Review: The Hallé, Bradford St George's Hall, Saturday 15th February 2020

BRITISH conductor Jonathan Nott is currently music director of the Tokyo Symphony Orchestra, and artistic director of the venerable Orchestre de la Suisse Romande. He also guest conducts some of the most prestigious bands in Europe and North America including the Berlin, Vienna and New York Philharmonics, the London Symphony Orchestra, Chicago Symphony, and Gustav Mahler Youth Orchestra.

Jonathan Nott has been an infrequent visitor to these islands and so this belated Hallé debut was all the more keenly awaited.

Schubert's Symphony No 5 in B flat is regarded as the most Mozartian of his symphonies. Nott drew playing of extraordinary finesse from the Hallé. The degree of precision was astounding but his slowish tempos and sharply articulated phrasing sounded almost too reverential.

Richard Strauss was in his seventies when he penned this Concerto for Oboe and Small Orchestra. The music is wholly characteristic of late Strauss with its wistful colours and, at times, valedictory air. Nonetheless, the old man had lost none of his inventiveness or knack of re-kindling the youthful melodic grace of Schubert and Mozart. Hallé principal oboe Stéphane Rancourt was the eloquent soloist, responsive to the smallest nuances of mood and atmosphere and alive to the singing quality of Strauss's writing for his instrument. Nott and the Hallé rolled out a sumptuous backdrop of muted orchestral colours befitting this lovely autumnal work.

Mozart's Symphony No 39 in E flat is the most engaging of his great trilogy of final symphonic masterworks. A rustic Minuet replaces the customary third movement Scherzo and the Finale absolutely bristles with joy unconfined.
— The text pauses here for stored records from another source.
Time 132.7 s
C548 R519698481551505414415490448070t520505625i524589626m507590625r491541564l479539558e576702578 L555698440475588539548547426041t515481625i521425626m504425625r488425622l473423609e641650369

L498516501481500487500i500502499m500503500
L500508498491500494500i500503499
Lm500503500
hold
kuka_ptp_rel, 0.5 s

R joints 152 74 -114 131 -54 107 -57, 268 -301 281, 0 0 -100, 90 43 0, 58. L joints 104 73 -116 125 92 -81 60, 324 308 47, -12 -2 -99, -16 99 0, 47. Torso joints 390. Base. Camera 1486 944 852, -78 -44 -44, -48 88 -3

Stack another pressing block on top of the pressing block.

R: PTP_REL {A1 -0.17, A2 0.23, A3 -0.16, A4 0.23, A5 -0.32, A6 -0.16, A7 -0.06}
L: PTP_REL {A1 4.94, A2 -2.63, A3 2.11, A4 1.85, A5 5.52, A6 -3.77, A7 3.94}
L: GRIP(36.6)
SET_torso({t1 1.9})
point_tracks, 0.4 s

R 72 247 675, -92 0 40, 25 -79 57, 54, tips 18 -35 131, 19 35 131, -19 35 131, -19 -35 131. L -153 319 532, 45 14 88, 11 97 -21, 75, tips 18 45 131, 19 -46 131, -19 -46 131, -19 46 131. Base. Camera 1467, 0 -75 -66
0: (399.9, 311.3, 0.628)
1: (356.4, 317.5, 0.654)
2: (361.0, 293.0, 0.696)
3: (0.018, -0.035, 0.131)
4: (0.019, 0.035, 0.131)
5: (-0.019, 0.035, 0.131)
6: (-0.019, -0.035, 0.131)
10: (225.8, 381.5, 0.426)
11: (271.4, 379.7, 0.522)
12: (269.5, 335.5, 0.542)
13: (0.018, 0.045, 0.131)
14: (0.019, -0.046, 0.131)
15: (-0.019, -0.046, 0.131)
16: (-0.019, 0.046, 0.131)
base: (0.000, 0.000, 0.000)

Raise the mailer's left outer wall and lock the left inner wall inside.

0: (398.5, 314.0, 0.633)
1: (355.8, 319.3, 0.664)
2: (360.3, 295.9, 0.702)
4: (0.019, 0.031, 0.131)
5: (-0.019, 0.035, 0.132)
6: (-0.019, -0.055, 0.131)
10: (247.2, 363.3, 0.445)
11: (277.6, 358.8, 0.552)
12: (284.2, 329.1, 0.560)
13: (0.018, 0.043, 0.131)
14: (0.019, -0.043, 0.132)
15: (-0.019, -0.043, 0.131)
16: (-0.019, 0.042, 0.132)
The strings, anchored by four double basses, imparted both grandeur of scale and lithesome energy. Any lingering reservations about Nott's reading of Schubert's Fifth were swiftly cast aside. His pacing and balance of Mozart's ebullient Symphony No 39 felt exactly right. There was an enthusiastic response from an Intrepid audience, sadly depleted in numbers by the appalling weather.